Filmmaker Jessica Yu was commissioned to make a documentary about Euripides, which would seem a rather arcane topic, and not an easy one to make interesting to contemporary audiences. Her approach in Protagonist is to illustrate the ways in which Euripides' themes -- the dangers of obsession and over-certainty -- continue to play out in modern lives.
Four men tell their stories, and the outline of each is similar: A man finds a way to deal with the frustration and challenges of daily life; at first, his new life seems ideal. Eventually, though, he realizes that he has thrown himself so deeply into his obsession that he's ignored the ways in which it is horribly wrong, which has made him someone he never wanted to be.
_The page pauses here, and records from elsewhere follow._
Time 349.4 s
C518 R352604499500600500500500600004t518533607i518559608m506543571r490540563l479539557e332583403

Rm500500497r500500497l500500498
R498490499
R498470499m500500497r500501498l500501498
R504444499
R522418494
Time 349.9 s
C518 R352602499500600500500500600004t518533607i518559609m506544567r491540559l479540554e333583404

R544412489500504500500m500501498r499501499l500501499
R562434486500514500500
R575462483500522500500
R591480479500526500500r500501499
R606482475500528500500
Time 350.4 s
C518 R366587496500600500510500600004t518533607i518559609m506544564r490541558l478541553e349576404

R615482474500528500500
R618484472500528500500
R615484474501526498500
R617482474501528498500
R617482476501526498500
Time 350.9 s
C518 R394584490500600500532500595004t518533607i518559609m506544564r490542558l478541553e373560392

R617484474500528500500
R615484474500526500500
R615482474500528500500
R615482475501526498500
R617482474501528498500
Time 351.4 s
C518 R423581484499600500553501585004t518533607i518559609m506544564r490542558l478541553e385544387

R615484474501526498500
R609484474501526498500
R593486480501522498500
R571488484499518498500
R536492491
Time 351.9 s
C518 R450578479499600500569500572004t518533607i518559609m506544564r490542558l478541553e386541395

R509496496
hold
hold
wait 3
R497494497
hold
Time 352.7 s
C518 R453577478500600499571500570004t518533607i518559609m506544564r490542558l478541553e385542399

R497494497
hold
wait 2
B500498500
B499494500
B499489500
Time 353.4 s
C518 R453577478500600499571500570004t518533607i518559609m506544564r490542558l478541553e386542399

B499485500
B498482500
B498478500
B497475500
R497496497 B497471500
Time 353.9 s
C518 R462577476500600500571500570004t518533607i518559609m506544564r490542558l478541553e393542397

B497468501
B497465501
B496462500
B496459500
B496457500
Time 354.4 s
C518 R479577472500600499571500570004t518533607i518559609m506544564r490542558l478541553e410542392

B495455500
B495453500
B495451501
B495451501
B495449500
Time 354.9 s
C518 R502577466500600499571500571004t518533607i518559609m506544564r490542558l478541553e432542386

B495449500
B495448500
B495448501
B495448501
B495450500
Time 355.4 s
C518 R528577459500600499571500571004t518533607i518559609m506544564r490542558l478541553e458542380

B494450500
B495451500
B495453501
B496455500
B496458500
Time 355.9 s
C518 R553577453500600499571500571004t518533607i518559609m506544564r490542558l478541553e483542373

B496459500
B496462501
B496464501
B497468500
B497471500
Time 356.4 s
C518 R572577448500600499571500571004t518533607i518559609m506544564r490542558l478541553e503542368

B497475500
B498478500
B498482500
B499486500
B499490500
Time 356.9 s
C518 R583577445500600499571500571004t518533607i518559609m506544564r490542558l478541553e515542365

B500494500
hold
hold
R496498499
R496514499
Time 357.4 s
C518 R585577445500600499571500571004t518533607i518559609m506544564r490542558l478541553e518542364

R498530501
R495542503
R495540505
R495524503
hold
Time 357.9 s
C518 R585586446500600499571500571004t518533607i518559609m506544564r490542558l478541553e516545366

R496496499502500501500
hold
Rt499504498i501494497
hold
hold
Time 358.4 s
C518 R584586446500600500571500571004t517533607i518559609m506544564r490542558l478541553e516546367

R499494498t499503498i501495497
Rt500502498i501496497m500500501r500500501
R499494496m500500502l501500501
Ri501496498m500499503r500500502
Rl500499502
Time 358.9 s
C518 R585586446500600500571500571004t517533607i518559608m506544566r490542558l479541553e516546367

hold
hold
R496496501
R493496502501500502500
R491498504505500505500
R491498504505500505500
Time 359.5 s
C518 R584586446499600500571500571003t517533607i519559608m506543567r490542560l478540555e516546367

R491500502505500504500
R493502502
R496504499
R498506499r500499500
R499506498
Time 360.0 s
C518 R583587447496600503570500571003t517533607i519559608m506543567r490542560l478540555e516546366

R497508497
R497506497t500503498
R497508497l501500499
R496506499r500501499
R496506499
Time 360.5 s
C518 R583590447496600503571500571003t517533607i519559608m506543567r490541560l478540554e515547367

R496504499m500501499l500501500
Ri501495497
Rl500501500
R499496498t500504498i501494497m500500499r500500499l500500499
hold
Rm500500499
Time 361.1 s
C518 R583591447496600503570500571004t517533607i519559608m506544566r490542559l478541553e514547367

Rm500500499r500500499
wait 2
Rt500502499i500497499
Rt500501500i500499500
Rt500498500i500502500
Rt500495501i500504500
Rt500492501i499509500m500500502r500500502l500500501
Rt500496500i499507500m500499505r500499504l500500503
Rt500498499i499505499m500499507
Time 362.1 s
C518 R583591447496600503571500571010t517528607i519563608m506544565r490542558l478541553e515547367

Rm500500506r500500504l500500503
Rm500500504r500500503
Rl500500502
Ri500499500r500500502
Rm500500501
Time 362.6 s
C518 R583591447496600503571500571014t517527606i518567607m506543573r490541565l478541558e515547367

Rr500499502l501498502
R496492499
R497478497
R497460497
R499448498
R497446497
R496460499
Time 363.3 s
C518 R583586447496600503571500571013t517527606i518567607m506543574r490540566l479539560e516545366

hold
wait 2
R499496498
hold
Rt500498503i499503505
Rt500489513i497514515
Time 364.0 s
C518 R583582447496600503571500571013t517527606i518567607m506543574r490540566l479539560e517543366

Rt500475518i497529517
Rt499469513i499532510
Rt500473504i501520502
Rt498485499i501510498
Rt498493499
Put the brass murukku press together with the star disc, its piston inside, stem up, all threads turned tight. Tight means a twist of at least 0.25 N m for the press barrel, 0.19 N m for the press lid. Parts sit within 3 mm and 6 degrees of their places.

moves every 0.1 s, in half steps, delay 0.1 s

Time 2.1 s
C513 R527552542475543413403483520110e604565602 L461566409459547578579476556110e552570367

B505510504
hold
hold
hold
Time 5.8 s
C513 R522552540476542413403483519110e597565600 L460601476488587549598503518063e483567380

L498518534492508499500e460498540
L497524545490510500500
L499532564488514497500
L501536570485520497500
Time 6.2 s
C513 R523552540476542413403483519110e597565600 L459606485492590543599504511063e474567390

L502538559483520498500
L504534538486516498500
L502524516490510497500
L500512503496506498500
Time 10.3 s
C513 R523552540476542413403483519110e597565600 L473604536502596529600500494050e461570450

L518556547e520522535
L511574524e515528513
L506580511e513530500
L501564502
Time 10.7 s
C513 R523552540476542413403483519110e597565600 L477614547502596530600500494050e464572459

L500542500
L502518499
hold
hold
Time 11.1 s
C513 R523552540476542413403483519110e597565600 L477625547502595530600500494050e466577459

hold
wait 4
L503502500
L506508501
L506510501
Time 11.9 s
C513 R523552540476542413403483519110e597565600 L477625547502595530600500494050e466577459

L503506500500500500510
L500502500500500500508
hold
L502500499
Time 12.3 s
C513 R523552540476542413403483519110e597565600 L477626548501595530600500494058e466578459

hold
In an attempt to recreate the rush he felt when he finally stood up to his abusive father, Joe Loya turned to bank robbery. Mark Pierpont knew he was gay at an early age, and attempted to bury those feelings in religion, becoming a prominent "ex-gay" evangelist preacher. Hans-Joachim Klein's involvement in Germany's radical student political movements of the late 1960s and 1970s led him into terrorism. And high-school outcast Mark Salzman thought he'd finally found a home at a local martial arts school, until he realized that the instructor was a drunken sadist. (If Salzman's story sounds somewhat less compelling and dramatic than the others, it is; Salzman makes up for it by being the best storyteller of the four. He also happens to be Jessica Yu's husband.)
The four stories are divided into chapters, each headed by a key phrase from the dramatic structure of Euripides -- Crisis, Turning Point, Catharsis, Fever -- and introduced by an excerpt from his plays, performed (in ancient Greek, no less) by wooden-rod puppets; the puppets also appear occasionally to act out moments from the men's stories. This structural device does give a certain predictability to the proceedings; if one man starts talking about "the day everything changed," you can be pretty sure that the other three will follow. Despite that element of predictability, though, the parallel storytelling works quite well, and the four stories are compelling even when there's not much suspense about the outcome.
I was reminded somewhat of Errol Morris's Fast, Cheap, and Out of Control, another documentary in which we are invited to draw comparisons and find the connections among the lives of four men. Protagonist isn't as complex or sophisticated a movie, and the connections are a lot more obvious, but it's entertaining, nevertheless, and worth looking for on DVD or cable.